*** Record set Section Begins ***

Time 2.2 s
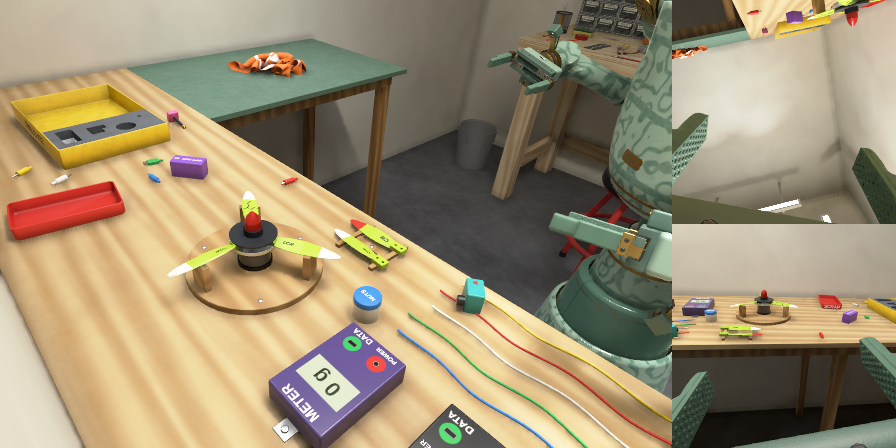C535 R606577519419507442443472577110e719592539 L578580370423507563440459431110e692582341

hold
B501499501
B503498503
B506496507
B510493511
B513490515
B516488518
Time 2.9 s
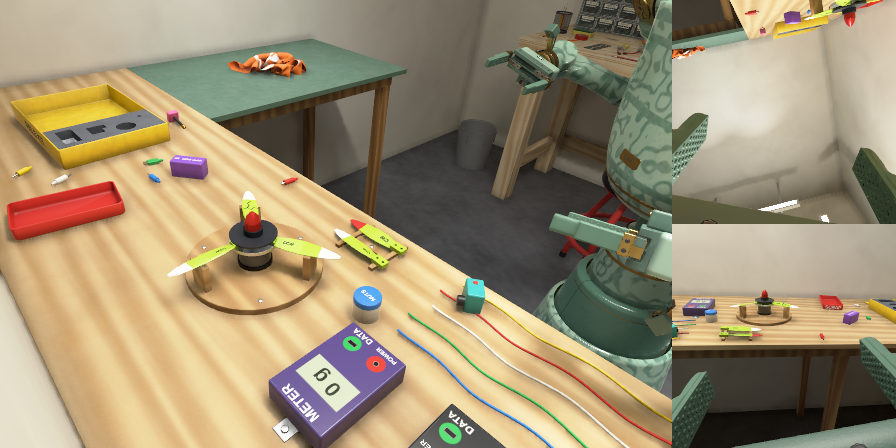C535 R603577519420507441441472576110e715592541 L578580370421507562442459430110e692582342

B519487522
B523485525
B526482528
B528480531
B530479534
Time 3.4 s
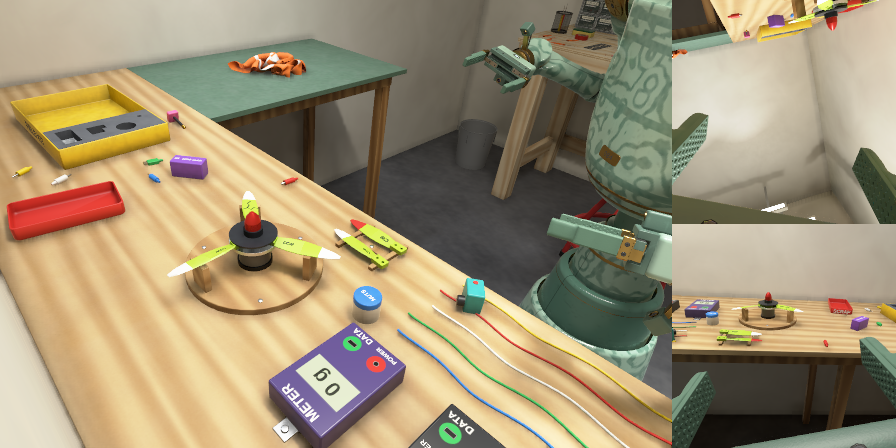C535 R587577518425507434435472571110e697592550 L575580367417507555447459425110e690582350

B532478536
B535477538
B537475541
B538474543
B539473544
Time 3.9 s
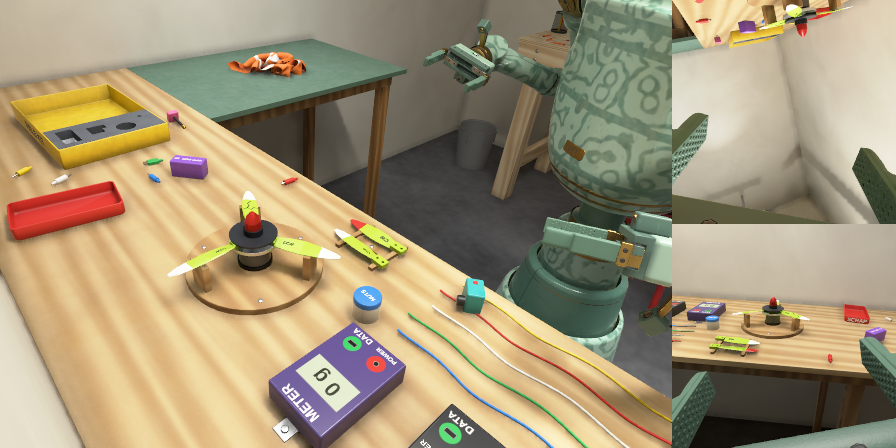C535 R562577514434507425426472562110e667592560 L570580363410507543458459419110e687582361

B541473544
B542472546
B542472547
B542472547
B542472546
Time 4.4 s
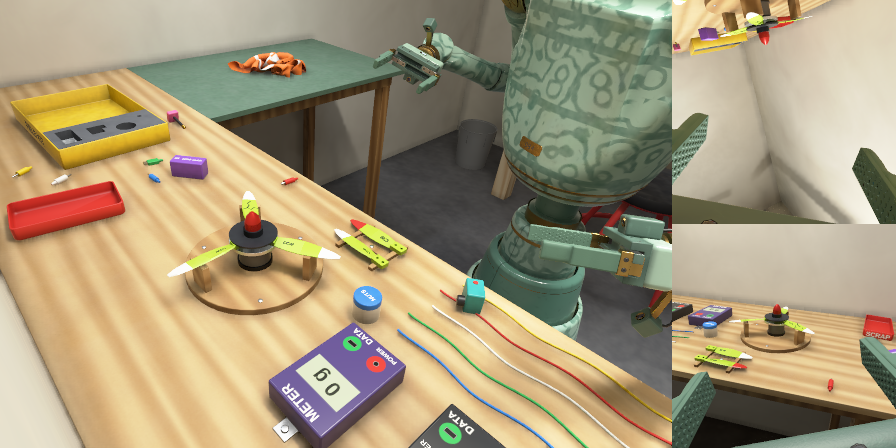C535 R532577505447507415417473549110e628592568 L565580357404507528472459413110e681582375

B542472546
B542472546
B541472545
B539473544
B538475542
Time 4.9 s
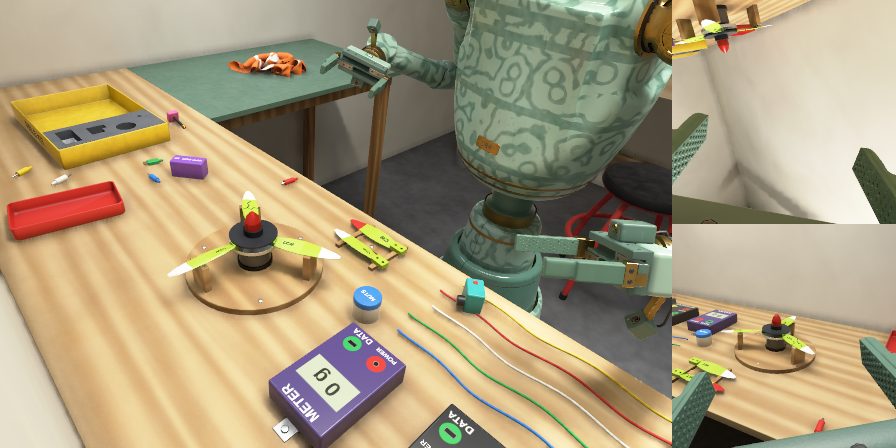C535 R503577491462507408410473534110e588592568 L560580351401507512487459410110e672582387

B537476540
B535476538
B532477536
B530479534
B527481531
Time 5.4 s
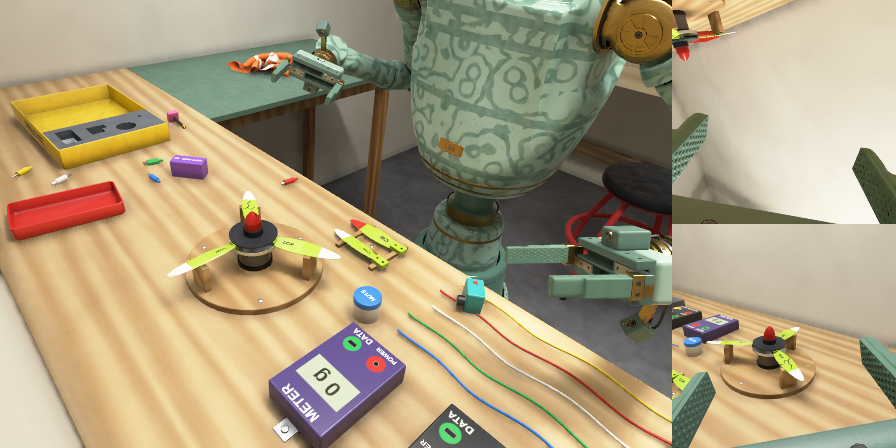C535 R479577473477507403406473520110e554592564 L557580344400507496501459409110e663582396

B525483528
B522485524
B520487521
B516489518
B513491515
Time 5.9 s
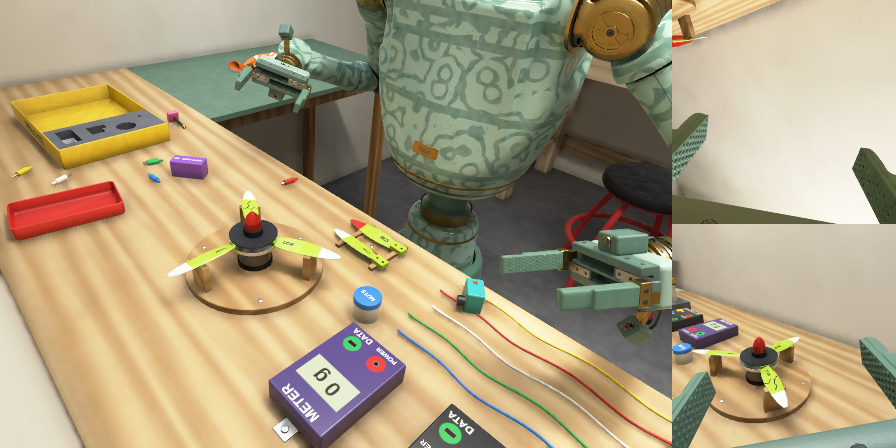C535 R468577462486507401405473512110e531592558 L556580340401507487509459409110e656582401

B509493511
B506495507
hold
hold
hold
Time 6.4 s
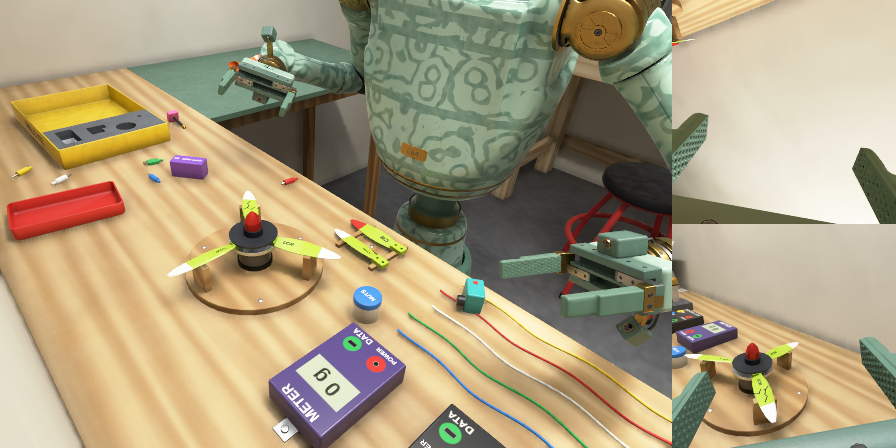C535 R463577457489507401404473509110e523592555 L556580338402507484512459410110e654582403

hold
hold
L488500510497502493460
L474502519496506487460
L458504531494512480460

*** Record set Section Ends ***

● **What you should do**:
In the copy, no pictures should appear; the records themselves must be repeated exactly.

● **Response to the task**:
Time 2.2 s
C535 R606577519419507442443472577110e719592539 L578580370423507563440459431110e692582341

hold
B501499501
B503498503
B506496507
B510493511
B513490515
B516488518
Time 2.9 s
C535 R603577519420507441441472576110e715592541 L578580370421507562442459430110e692582342

B519487522
B523485525
B526482528
B528480531
B530479534
Time 3.4 s
C535 R587577518425507434435472571110e697592550 L575580367417507555447459425110e690582350

B532478536
B535477538
B537475541
B538474543
B539473544
Time 3.9 s
C535 R562577514434507425426472562110e667592560 L570580363410507543458459419110e687582361

B541473544
B542472546
B542472547
B542472547
B542472546
Time 4.4 s
C535 R532577505447507415417473549110e628592568 L565580357404507528472459413110e681582375

B542472546
B542472546
B541472545
B539473544
B538475542
Time 4.9 s
C535 R503577491462507408410473534110e588592568 L560580351401507512487459410110e672582387

B537476540
B535476538
B532477536
B530479534
B527481531
Time 5.4 s
C535 R479577473477507403406473520110e554592564 L557580344400507496501459409110e663582396

B525483528
B522485524
B520487521
B516489518
B513491515
Time 5.9 s
C535 R468577462486507401405473512110e531592558 L556580340401507487509459409110e656582401

B509493511
B506495507
hold
hold
hold
Time 6.4 s
C535 R463577457489507401404473509110e523592555 L556580338402507484512459410110e654582403

hold
hold
L488500510497502493460
L474502519496506487460
L458504531494512480460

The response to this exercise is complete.